Die iranischen Fußballer dürfen bei der WM in Amerika doch in den USA übernachten. Dies bestätigte der iranische Verband am Tag der Auftaktpartie gegen Neuseeland der Deutschen Presse-Agentur. Ursprünglich war geplant, dass das Team um Angreifer Mehdi Taremi erst am Spieltag in die USA reist und direkt nach dem Spiel wieder ins Teamquartier ins mexikanische Tijuana zurückreist. Doch die Mannschaft flog bereits am Vortag nach Inglewood, wo am Dienstag (3.00 Uhr) das erste WM-Spiel gegen Neuseeland steigt. Zur Pressekonferenz vor der Partie kamen Taremi und Trainer Amir Ghalenoei leicht verspätet. "Es war nicht unsere Schuld. Wir haben Tijuana um 10.00 Uhr verlassen und sind um 15.00 Uhr abgeflogen", berichtete Taremi. Die beiden Städte sind in etwa so weit voneinander entfernt wie Stuttgart und München.

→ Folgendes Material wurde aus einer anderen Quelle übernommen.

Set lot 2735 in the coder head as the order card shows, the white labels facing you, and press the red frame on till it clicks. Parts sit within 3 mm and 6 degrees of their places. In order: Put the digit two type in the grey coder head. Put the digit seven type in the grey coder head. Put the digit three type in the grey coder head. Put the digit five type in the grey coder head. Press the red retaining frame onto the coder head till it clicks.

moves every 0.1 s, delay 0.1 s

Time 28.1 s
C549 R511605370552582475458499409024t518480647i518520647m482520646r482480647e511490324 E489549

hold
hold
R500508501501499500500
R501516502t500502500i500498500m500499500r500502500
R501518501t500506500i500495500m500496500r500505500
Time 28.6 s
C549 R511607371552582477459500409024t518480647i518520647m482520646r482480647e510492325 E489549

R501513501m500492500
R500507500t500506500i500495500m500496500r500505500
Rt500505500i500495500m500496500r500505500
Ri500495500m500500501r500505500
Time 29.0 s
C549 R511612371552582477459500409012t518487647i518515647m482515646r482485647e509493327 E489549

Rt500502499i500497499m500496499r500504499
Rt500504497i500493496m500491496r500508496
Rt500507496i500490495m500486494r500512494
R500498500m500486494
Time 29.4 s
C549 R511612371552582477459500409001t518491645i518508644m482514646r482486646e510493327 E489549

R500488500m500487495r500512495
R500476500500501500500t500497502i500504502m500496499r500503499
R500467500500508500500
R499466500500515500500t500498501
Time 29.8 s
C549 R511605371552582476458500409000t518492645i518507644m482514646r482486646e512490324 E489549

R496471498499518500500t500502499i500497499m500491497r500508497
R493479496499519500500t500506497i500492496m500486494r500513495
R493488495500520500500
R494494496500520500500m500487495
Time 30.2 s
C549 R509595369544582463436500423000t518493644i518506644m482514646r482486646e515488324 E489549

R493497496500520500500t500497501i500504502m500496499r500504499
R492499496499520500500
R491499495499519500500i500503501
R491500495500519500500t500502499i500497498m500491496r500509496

Entgegen der ursprünglichen Absprachen war das Team schon einen Tag vor dem Anpfiff geschlossen in die USA eingereist. Der iranische Verband verbreitete Fotos seiner Fußballer beim Aussteigen aus einem Flugzeug. Infolge des Krieges und der politischen Spannungen mit den USA hatte Iran sein WM-Quartier aus Arizona nach Mexiko verlegt.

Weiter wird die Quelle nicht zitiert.